FIG. 1 is a diagram showing one embodiment of a light beam scanning device of the present invention.

FIG. 2 is a diagram showing a positional relationship between a rotating polygon mirror of the embodiment, a light beam incident on the rotating polygon mirror, and an fθ lens.

FIG. 3 is a diagram showing a comparison of image plane shapes between the embodiment and a conventional example.

FIG. 4 is a view showing a distribution of a sectional radius of curvature of a cylindrical mirror used in the embodiment.

FIG. 5 is a diagram showing a relationship between a scanning angle of a light beam scanning device to which the present invention is applied and an incident angle on a rotary polygon mirror.

FIG. 6 is a diagram showing a movement of a reflection position of a rotary polygon mirror of a light beam scanning device to which the present invention is applied.

FIG. 7 is a diagram showing a movement locus of a reflection position and a line image formation position accompanying rotation of a rotary polygon mirror of a light beam scanning device to which the present invention is applied.

FIG. 8 is a diagram showing a conjugate relationship between a rotary polygon mirror and a scanned position of the light beam scanning device to which the present invention is applied.
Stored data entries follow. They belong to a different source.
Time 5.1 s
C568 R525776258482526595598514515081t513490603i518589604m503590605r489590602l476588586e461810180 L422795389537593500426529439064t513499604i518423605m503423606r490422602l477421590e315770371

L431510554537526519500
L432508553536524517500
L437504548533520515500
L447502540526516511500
FIG. 9 is a diagram showing the relationship between the movement of the reflection position of the rotary polygon mirror of the light beam scanning device to which the present invention is applied and the curvature of the image plane.

[Explanation of symbols]

4: rotating polygon mirror, 5: imaging lens (fθ lens), 6:
Cylindrical mirror, 7a: scanned surface,

Claims (1)

(57) [Claims] A rotating polygon mirror for deflecting and scanning the light beam; and an optical system in which the rotating polygon mirror and the surface to be scanned have a substantially conjugate relationship in a sub-scanning direction. A light beam scanning device having an imaging lens for focusing on a surface to be scanned and a cylindrical mirror having a curvature only in the sub-scanning direction, wherein the light beam device has the following requirements: (Y01) the cylindrical mirror. The monotonically increasing the radius of curvature of the section in the sub-scanning direction along the main scanning direction.